Another element of value the argument offers is that it can be said to provide a rational justification for belief in God. Plantinga asserts that the argument “establishes . . . rational acceptability” for theism.38 Anselm’s argument is brilliantly conceived, and while it has been an object of controversy for many centuries, it has also proved resilient. Furthermore, Brown noted that Karl Barth, in his extensive study of Anselm, concluded that it was a mistake to assume that he intended merely to derive God’s existence purely without appeal to outside authority. Rather, according to Brown, Barth asserted:
“Anselm intended to show that we cannot rationally deny the living God once we know who he is—the most perfect being.” Karl Barth
Brown went further to say that in any consideration of Anselm, it must be remembered that he was not trying to prove God first in order that belief in God might follow. According to Brown, Anselm thought, “it is only when we believe that we are in a position to understand its grounds and significance. In its context the ontological argument seeks to answer the question raised by the Psalms, how it is that the fool can say in his heart that there is no God (Psalms 14:1; 53:1). ”Keeping this context in mind is helpful in understanding what the argument was meant to accomplish in the broader sense.

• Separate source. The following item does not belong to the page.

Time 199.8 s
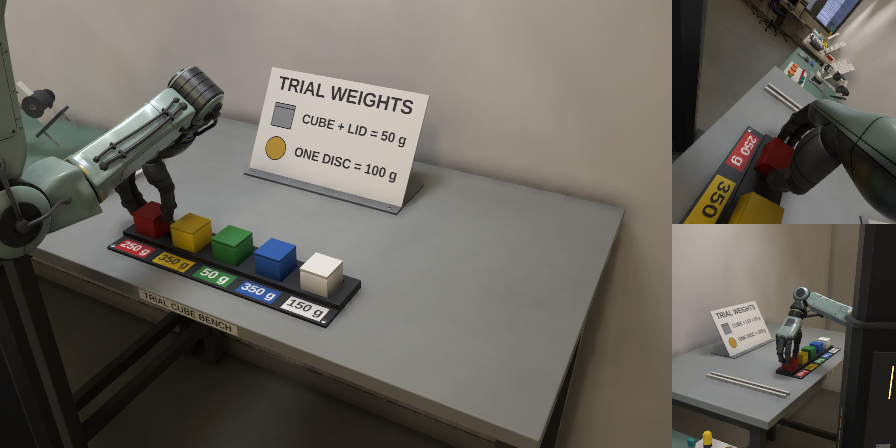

Conclusion: Why the ontological argument is still useful
Corduan is correct in his assertion that rationality alone cannot serve as a test for truth, “when it comes to such large-scale matters as the existence of God.”41 If the measure for a useful apologetic for God’s existence is that it must stand alone and apart from other apologetic methods, then the ontological argument is not useful. If the measure for a useful apologetic for God’s existence is that it must satisfy everyone it encounters, then the argument fails here also.
But if the measure is that the apologetic argument must be rational, must be consistent with Scriptural teaching, and must fit within a cumulative case for the Christian faith, then it seems that the ontological argument is indeed useful. The argument goes to show the possibility that God’s existence can be arrived at not only through the testimony of Scripture, the evidence of Creation, but also by deduction. The God posited by the argument, namely the greatest conceivable being, is a being that Scripture also posits. It is true that the argument does not conclusively arrive at the God of the Bible, but neither does the argument exclude the God of the Bible. Finally, while the complaint can be made that the ontological argument must at some point be argued cosmologically, the complaint does not take away from the usefulness of the argument. When the ontological argument is set alongside the a posteriori arguments for God’s existence, a cumulative case is made for it—even if the formal purity of the argument might be compromised.
The ontological argument ought not be jettisoned from a cumulative case for God’s existence simply because it has failed to satisfy all those who have considered it. It has endured for nearly a thousand years and it has survived intact the onslaughts of worthy thinkers.
While many of the critiques levelled against the ontological argument are legitimate and worth discussing, the purpose of the argument must be remembered—to give understanding to those who seek to grasp the meaning of the supreme being of God.